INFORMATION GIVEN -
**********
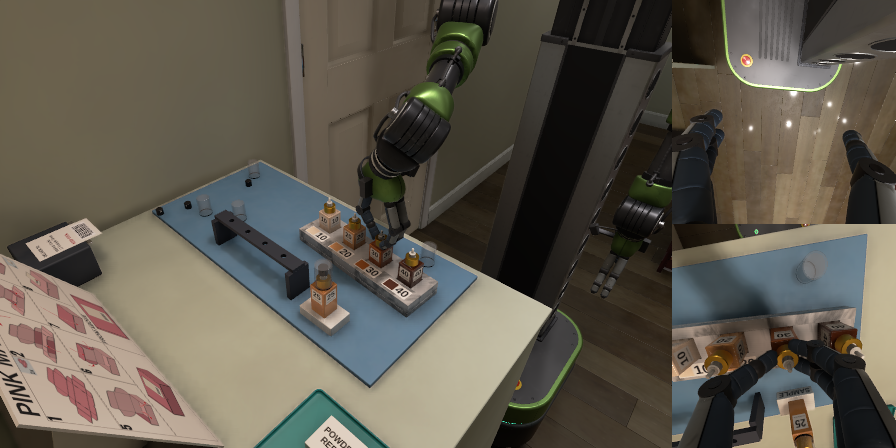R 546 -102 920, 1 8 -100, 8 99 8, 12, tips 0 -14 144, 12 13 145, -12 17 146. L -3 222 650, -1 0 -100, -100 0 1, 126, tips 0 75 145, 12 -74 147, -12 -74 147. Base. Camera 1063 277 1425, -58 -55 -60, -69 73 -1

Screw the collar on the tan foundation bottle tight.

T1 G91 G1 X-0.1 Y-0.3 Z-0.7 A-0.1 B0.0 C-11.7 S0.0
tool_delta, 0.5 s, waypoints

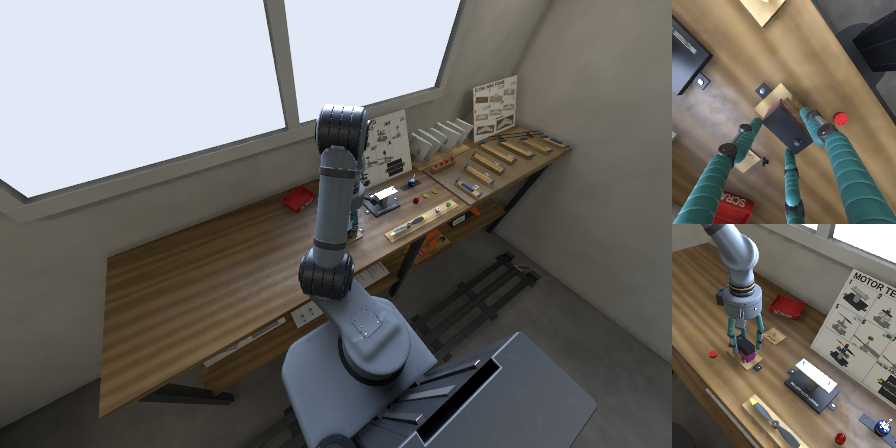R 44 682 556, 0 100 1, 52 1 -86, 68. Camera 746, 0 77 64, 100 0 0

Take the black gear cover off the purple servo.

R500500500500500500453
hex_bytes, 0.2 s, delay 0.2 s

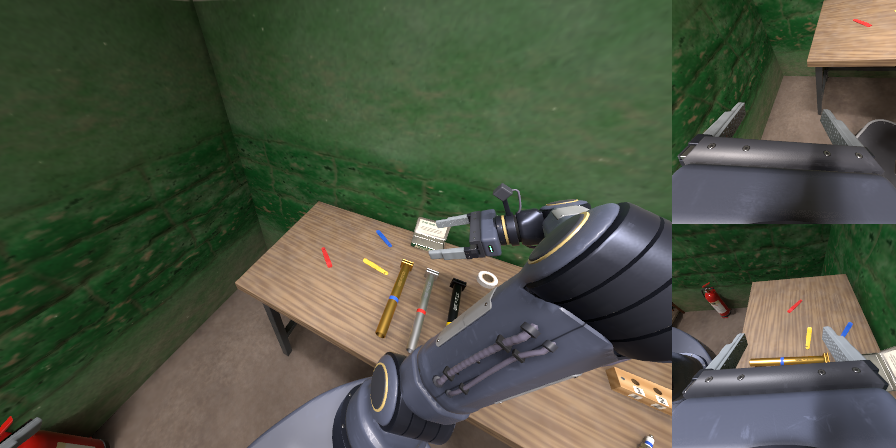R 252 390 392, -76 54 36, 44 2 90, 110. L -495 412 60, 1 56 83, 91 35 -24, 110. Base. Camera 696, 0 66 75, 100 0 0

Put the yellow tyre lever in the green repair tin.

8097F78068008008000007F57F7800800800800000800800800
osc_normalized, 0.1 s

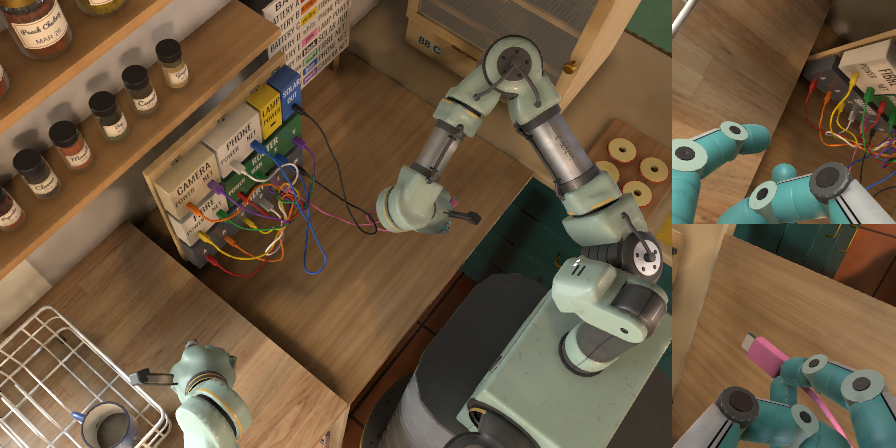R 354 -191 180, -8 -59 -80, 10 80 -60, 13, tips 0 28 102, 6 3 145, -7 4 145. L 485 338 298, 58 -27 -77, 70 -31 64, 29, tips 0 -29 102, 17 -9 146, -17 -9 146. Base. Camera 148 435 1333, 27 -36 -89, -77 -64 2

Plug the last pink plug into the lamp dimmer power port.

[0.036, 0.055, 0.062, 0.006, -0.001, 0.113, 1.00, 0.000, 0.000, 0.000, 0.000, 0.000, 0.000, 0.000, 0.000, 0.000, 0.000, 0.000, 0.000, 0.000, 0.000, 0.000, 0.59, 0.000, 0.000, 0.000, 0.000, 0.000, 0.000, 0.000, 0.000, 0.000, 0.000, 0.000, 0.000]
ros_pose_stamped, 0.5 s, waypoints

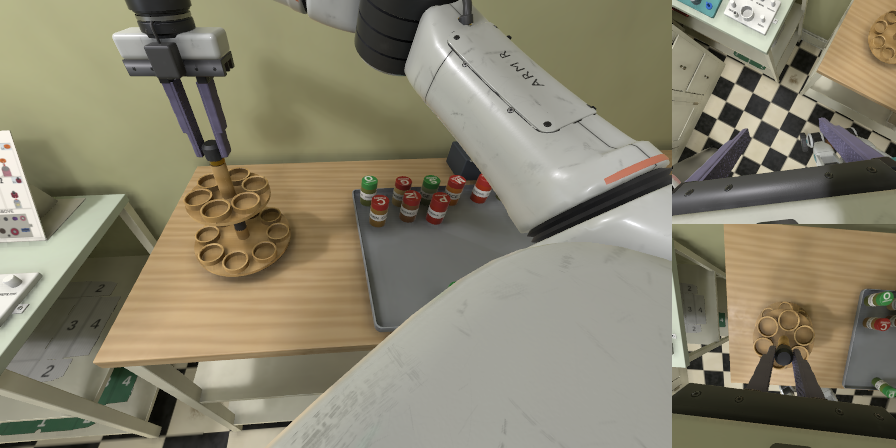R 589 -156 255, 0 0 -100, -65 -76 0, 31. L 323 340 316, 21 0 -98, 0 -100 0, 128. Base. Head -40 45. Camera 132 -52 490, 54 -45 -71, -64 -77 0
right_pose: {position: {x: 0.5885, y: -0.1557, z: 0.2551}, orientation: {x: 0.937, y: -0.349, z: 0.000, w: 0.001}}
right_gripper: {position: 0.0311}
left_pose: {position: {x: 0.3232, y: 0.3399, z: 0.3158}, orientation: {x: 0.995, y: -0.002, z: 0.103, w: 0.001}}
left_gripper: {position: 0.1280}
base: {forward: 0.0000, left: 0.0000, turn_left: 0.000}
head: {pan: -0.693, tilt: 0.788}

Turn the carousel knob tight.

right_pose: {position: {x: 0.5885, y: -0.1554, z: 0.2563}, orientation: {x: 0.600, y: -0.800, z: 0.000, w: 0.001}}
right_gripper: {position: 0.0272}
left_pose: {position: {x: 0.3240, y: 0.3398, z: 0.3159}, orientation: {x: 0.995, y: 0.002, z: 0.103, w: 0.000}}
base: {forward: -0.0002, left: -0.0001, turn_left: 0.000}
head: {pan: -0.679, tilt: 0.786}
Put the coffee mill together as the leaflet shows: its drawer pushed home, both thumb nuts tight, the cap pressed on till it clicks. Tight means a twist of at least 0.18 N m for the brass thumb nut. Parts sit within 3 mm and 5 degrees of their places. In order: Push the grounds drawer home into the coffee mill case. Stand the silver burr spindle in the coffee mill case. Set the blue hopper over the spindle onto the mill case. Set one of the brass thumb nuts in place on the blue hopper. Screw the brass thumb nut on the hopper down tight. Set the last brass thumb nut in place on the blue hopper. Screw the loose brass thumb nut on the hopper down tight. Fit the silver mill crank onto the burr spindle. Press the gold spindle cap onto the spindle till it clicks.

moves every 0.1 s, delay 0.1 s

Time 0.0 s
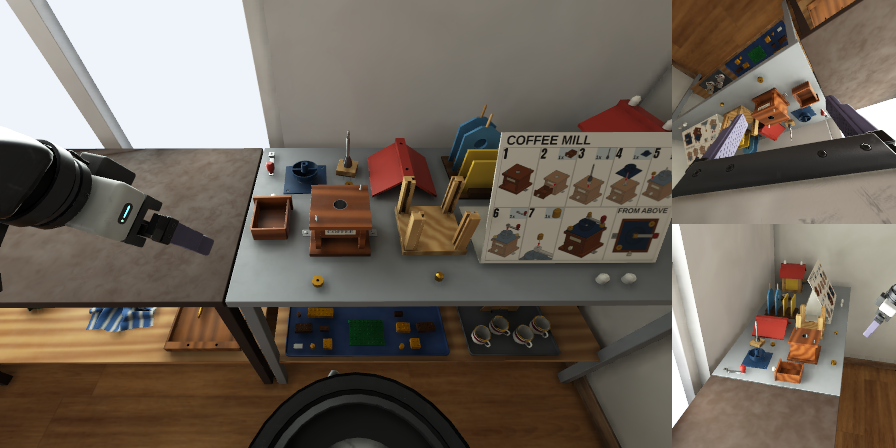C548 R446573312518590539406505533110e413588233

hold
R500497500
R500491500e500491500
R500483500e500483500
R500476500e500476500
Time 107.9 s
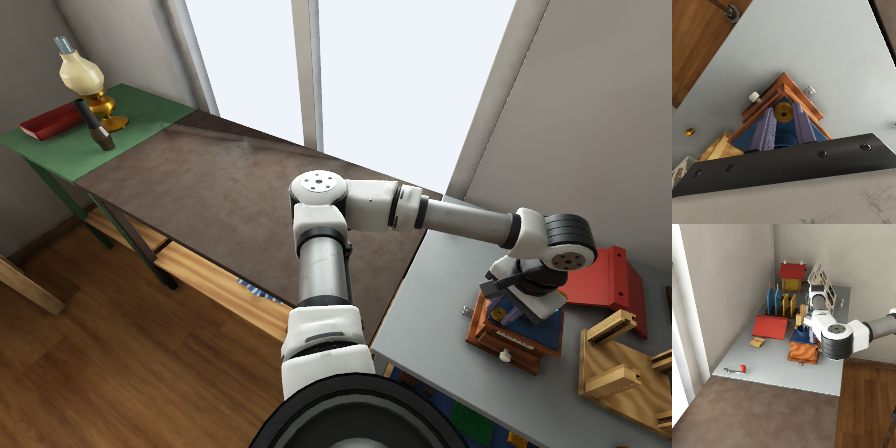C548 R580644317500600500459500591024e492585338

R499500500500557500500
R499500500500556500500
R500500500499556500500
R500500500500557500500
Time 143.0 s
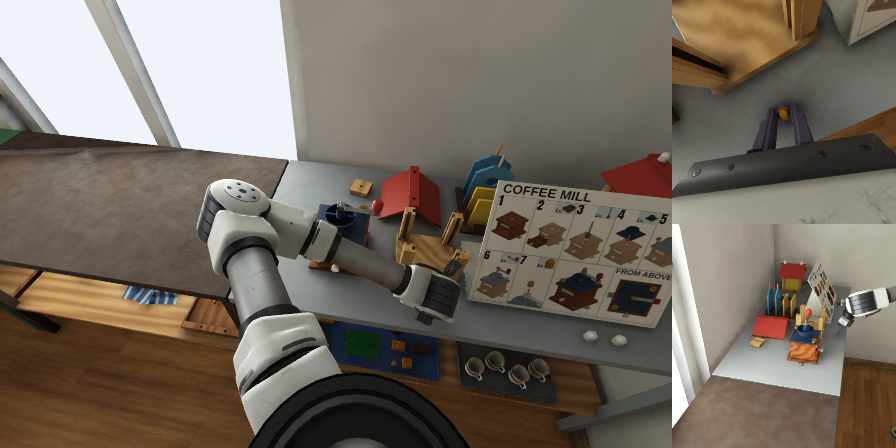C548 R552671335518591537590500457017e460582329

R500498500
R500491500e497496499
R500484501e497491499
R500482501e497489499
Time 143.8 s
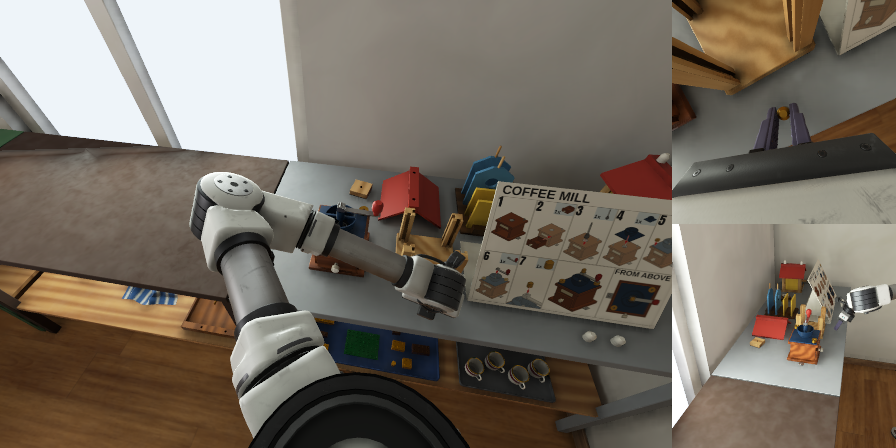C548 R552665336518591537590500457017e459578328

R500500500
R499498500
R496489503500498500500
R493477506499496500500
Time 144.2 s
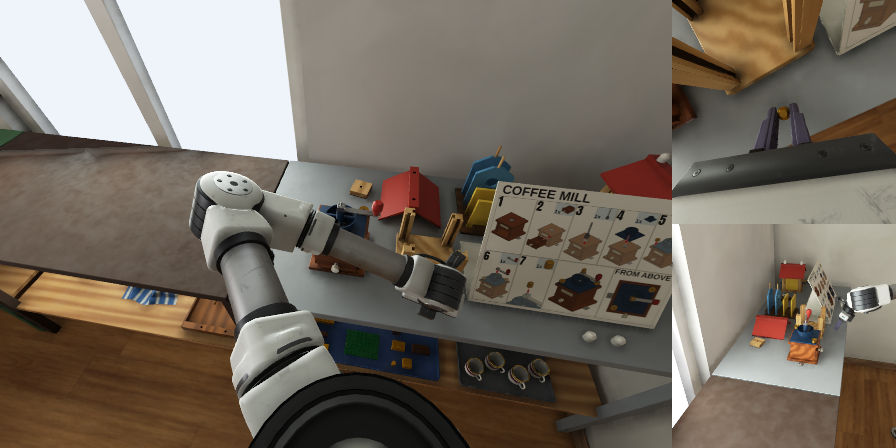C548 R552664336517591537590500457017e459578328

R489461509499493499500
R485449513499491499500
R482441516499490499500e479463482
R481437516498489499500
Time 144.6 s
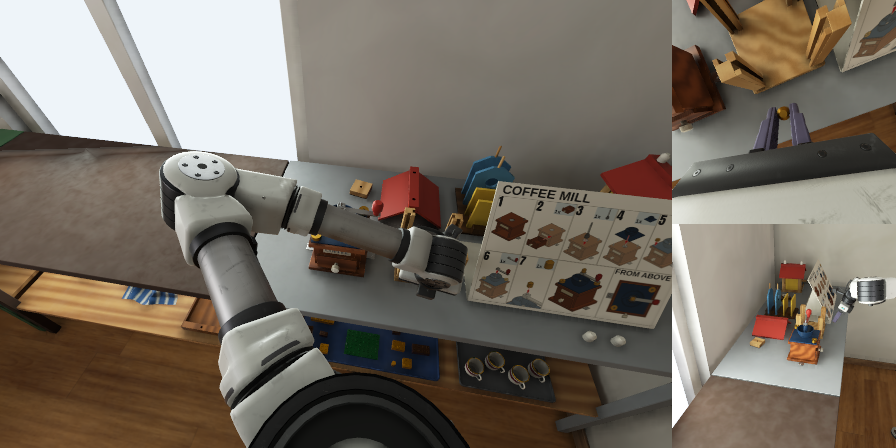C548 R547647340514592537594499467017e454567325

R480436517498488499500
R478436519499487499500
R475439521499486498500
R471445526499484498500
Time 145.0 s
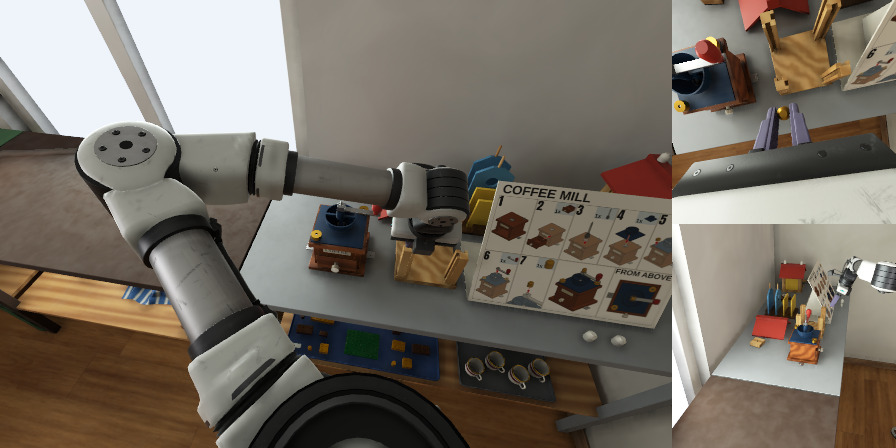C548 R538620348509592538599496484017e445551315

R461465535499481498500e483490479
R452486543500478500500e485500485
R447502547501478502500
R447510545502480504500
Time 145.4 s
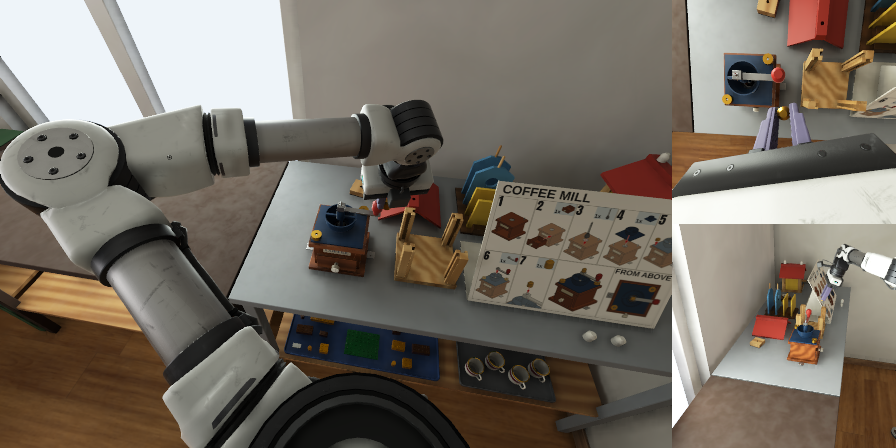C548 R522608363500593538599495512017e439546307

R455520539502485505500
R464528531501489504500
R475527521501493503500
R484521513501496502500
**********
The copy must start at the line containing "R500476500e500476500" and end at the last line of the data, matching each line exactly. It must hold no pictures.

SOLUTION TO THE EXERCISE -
R500476500e500476500
Time 107.9 s
C548 R580644317500600500459500591024e492585338

R499500500500557500500
R499500500500556500500
R500500500499556500500
R500500500500557500500
Time 143.0 s
C548 R552671335518591537590500457017e460582329

R500498500
R500491500e497496499
R500484501e497491499
R500482501e497489499
Time 143.8 s
C548 R552665336518591537590500457017e459578328

R500500500
R499498500
R496489503500498500500
R493477506499496500500
Time 144.2 s
C548 R552664336517591537590500457017e459578328

R489461509499493499500
R485449513499491499500
R482441516499490499500e479463482
R481437516498489499500
Time 144.6 s
C548 R547647340514592537594499467017e454567325

R480436517498488499500
R478436519499487499500
R475439521499486498500
R471445526499484498500
Time 145.0 s
C548 R538620348509592538599496484017e445551315

R461465535499481498500e483490479
R452486543500478500500e485500485
R447502547501478502500
R447510545502480504500
Time 145.4 s
C548 R522608363500593538599495512017e439546307

R455520539502485505500
R464528531501489504500
R475527521501493503500
R484521513501496502500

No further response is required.